= 1947 Nicaraguan Constitutional Assembly election =

Constitutional Assembly elections were held in Nicaragua on 3 August 1947.

On the night of 25–26 May 1947 Somoza woke the President Argüello in his bed and told him that he was no longer president of Nicaragua. Somoza forced the National Congress of Nicaragua to convene at 3 am and declare the now ex-president mentally incompetent. At the insistence of the diplomatic corps Argüello was not imprisoned but exiled to Mexico where he died in December that year. Benjamín Lacayo Sacasa was Somoza’s next choice for president, but even the new US administration led by Harry Truman found it impossible to recognize such a blatant corruption of the political process.

President Sacasa announced on 10 June that a Constituent Assembly would convene on 29 August, following the election of delegates on 3 August. The edict also granted juridical status to the Conservative party, and unnamed antidemocratic parties were outlawed. The assembly was charged with writing a new Constitution, electing a new President and Congress, and reorganizing the judiciary. At the same time the government was attempting to establish its legal basis, it suppressed civil liberties.

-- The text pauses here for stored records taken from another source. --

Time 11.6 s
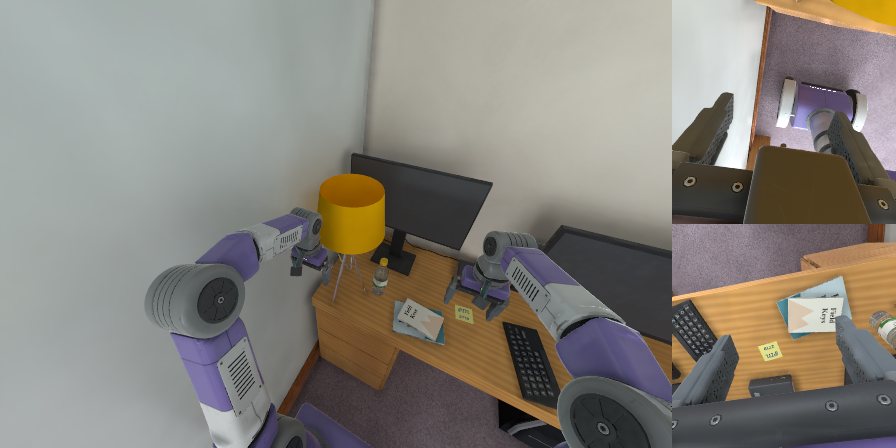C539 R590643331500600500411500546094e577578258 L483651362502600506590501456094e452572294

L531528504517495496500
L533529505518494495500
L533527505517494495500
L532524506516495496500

A decree of 5 July 1947, signed by Provisional President Lacayo, sent the main leaders of the Socialist Party off to internal exile on the island of Ometepe in Lake Nicaragua. They were not accused of doing anything illegal except belonging to a political group that espoused a foreign ideology prohibited by the Constitution.

Amid widespread apathy, elections for the Constituent Assembly were held, as scheduled on 3 August. Only Somoza's Nationalist Liberal Party ticket offered candidates. All other groups abstained. Reports from throughout the country indicated that voting was restricted to government workers and ‘poorly clad peons.
“The results appear to have been so meager that the official tallies were not even published in ‘La Gaceta/Diario Oficial’”.

==Results==

| Party |  | Seats |
|  | Nationalist Liberal Party | 38 |
|  | Conservative Nationalist Party | 8 |
|  | Traditional Conservative Party | 3 |
| Total |  | 49 |
Source: Political Handbook of the World

==Bibliography==
- Alexander, Robert J. Communism in Latin America. New Brunswick: Rutgers University Press. 1957.
- Elections in the Americas A Data Handbook Volume 1. North America, Central America, and the Caribbean. Edited by Dieter Nohlen. 2005.
- Leonard, Thomas M. The United States and Central America, 1944–1949. Tuscaloosa: The University of Alabama Press. 1984.
- Merrill, Tim L., ed. Nicaragua : a country study. Washington: Federal Research Division, Library of Congress. 1994.
- Political handbook of the world 1948. New York, 1949.
- Rojas Bolaños, Manuel. “La política.” Historia general de Centroamérica. 1994. San José: FLACSO. Volume five, 1994.
- Smith, Hazel. Nicaragua: self-determination and survival. London : Pluto Press. 1993.
- Walter, Knut. The regime of Anastasio Somoza, 1936–1956. Chapel Hill: The University of North Carolina. 1993.